Representantes da CUT, MST, Fetagri e FAF, todos movimentos sociais rurais, solicitaram a liberação de recursos para a construção de 2466 casas em Mato Grosso do Sul. Segundo eles, a demora no início das obras traz uma série de prejuízos. "A situação está desumana. As famílias moram em barracos de lona que, quando chove, molha dentro e quando venta, rasga a lona. Sem a casa não podemos ter energia elétrica nem outros benefícios como o Pronaf. Com essas pendências, estamos perdendo recursos porque a vaca que o ano passado custava mil hoje custa dois mil reais", esclareceu o presidente do MST estadual, Marcio Bissoli.

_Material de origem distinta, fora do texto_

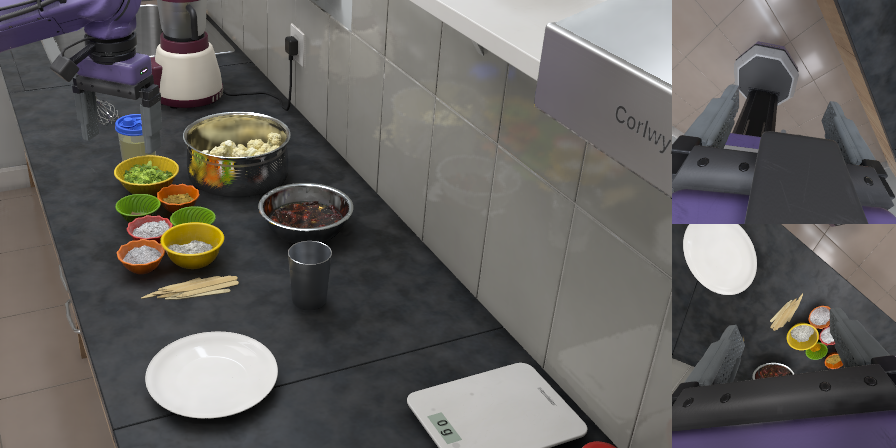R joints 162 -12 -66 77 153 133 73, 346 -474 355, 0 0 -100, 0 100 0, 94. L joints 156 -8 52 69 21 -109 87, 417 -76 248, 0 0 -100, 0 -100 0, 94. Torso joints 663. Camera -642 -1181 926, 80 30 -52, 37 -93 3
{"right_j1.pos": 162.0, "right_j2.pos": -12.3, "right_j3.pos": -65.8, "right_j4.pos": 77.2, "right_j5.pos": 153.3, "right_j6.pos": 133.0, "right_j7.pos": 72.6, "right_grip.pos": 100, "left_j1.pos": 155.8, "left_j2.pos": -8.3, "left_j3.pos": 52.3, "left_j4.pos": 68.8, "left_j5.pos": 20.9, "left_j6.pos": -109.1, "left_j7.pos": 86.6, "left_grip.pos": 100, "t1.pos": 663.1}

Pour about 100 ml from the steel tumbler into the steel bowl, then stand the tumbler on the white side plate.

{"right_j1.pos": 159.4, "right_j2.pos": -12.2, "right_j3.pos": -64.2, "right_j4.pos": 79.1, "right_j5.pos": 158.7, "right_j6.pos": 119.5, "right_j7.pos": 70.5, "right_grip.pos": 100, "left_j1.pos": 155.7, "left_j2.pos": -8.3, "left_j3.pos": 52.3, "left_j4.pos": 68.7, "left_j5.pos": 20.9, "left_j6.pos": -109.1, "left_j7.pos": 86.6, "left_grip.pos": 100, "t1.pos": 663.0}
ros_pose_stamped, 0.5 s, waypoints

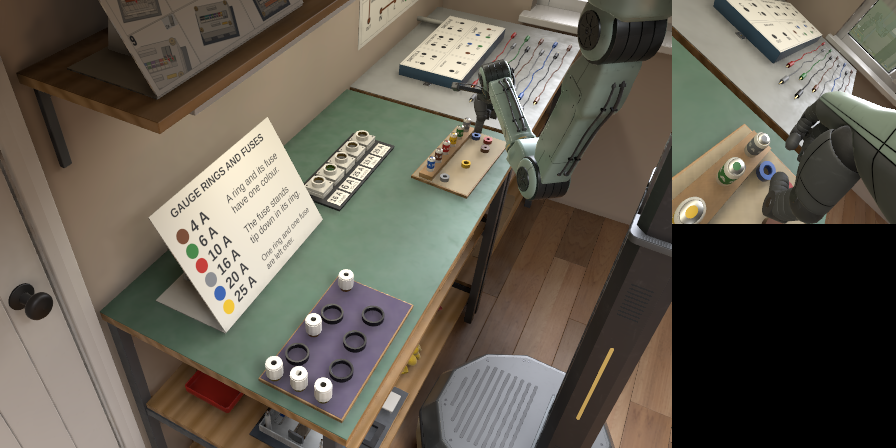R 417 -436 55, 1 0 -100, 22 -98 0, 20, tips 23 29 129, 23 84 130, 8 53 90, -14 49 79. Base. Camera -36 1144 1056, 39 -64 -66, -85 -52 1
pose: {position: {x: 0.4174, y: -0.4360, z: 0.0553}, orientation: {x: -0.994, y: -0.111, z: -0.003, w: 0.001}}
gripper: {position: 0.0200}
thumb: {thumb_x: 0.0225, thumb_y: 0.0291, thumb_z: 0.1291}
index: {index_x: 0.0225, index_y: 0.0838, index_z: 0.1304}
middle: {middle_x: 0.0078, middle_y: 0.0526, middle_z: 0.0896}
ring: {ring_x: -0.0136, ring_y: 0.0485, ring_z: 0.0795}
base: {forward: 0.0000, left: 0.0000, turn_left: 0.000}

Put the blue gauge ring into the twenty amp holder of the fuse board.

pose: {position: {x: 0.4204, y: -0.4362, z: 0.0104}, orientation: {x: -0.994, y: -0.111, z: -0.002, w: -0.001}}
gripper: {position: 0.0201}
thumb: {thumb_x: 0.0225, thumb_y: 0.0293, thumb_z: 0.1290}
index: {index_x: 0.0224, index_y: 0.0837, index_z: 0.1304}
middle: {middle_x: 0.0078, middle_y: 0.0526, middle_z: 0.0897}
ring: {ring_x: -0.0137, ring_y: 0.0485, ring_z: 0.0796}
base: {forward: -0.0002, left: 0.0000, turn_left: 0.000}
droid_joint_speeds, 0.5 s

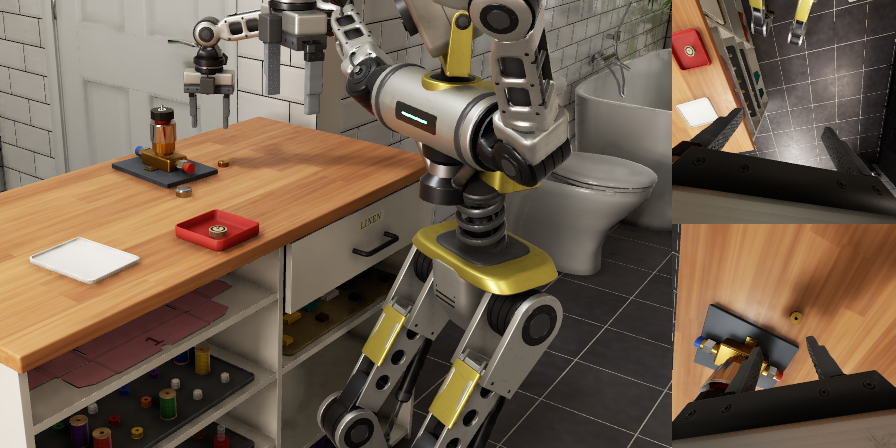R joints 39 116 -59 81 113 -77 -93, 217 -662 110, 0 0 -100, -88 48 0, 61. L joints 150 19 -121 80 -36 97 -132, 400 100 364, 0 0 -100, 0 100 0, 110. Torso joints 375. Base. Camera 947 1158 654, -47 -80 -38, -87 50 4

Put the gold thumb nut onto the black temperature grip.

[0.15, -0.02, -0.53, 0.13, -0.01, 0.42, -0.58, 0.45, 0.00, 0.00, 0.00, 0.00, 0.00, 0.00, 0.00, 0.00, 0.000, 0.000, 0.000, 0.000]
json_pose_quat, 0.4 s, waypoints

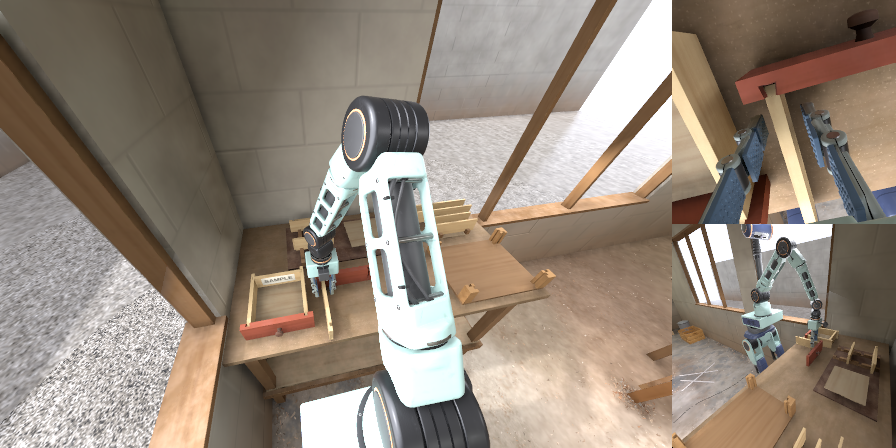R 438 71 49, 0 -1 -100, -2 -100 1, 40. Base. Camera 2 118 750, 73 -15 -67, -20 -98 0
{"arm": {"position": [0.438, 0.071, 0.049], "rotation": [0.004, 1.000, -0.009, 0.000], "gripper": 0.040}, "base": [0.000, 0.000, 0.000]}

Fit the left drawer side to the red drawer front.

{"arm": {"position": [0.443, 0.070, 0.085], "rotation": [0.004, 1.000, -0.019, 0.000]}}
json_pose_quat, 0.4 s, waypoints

Quanto à demora na liberação de recursos, a presidente da CEF, Maria Fernanda, disse que entraves burocráticos estão impedindo que o processo ande mais rápido. "Como na área rural é uma parceria entre a CEF e o Incra, nós entendemos que a burocracia é muito maior porque é preciso atender exigências duplas. Acredito que, com o plano nacional de habitação, as exigências devem ser unificadas e a fonte de recursos, definida".


O ministro ouviu as reivindicações e afirmou que, assim como em outros Estados, o problema deve ser resolvido em 30 dias com o Plano Nacional de Habitação. "Nós temos que resolver essa situação, é uma determinação do presidente Lula. Temos feito uma série de reuniões para resolver principalmente duas questões: o passivo de 2007, que são 31 mil casas que deveriam ter sido construídas, mas por uma série de motivos, não foram, e definir recursos para agora e para o futuro com a inclusão da habitação rural no Plano Nacional de Habitação", explicou Fortes.


Participaram da reunião os secretários de Estado de habitação, Carlos Marun e de Trabalho, Assistência Social e Economia Solidária, Tânia Mara Garib, além dos deputados federais Dagoberto Nogueira, Antonio Cruz, Geraldo Resende e Nelson Trad.